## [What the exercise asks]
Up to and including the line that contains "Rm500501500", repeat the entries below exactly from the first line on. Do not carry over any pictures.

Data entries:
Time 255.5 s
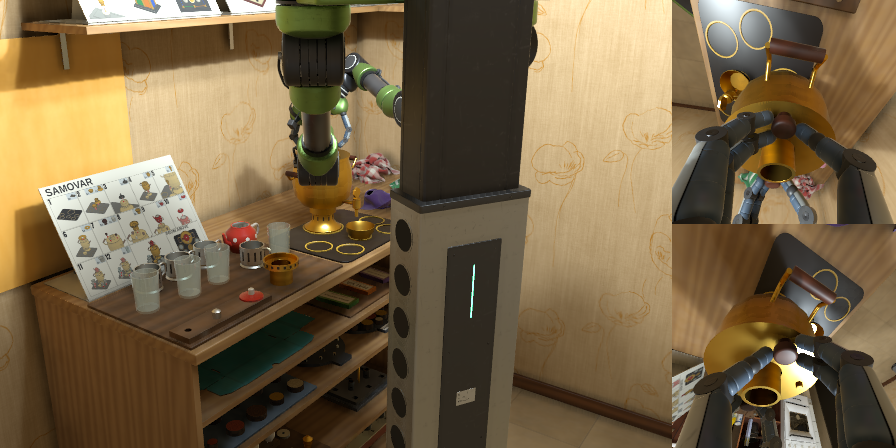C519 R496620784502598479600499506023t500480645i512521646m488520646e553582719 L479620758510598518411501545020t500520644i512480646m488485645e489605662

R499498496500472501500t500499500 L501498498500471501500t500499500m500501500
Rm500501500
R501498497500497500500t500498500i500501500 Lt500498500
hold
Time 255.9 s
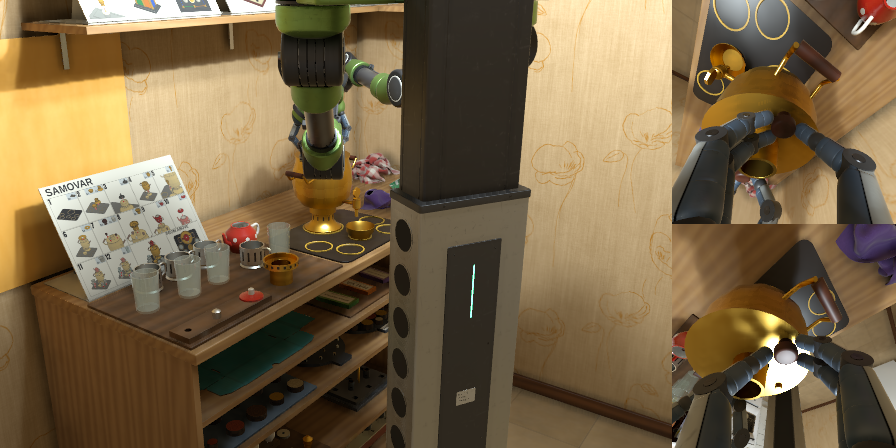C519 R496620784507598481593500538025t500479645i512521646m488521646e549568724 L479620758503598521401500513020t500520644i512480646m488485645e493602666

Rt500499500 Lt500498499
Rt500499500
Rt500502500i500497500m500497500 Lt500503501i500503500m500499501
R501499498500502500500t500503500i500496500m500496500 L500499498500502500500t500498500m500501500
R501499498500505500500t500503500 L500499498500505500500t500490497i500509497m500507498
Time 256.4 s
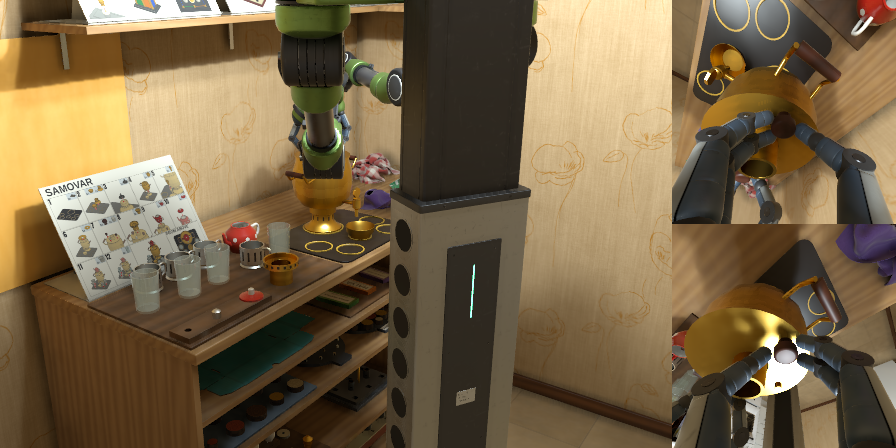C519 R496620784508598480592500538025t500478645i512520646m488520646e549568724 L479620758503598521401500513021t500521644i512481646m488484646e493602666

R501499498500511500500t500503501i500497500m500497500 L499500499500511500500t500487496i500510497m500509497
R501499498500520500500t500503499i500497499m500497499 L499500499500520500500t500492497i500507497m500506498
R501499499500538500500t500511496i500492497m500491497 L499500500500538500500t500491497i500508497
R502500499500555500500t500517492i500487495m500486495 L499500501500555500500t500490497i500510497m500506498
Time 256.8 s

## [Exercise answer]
Time 255.5 s
C519 R496620784502598479600499506023t500480645i512521646m488520646e553582719 L479620758510598518411501545020t500520644i512480646m488485645e489605662

R499498496500472501500t500499500 L501498498500471501500t500499500m500501500
Rm500501500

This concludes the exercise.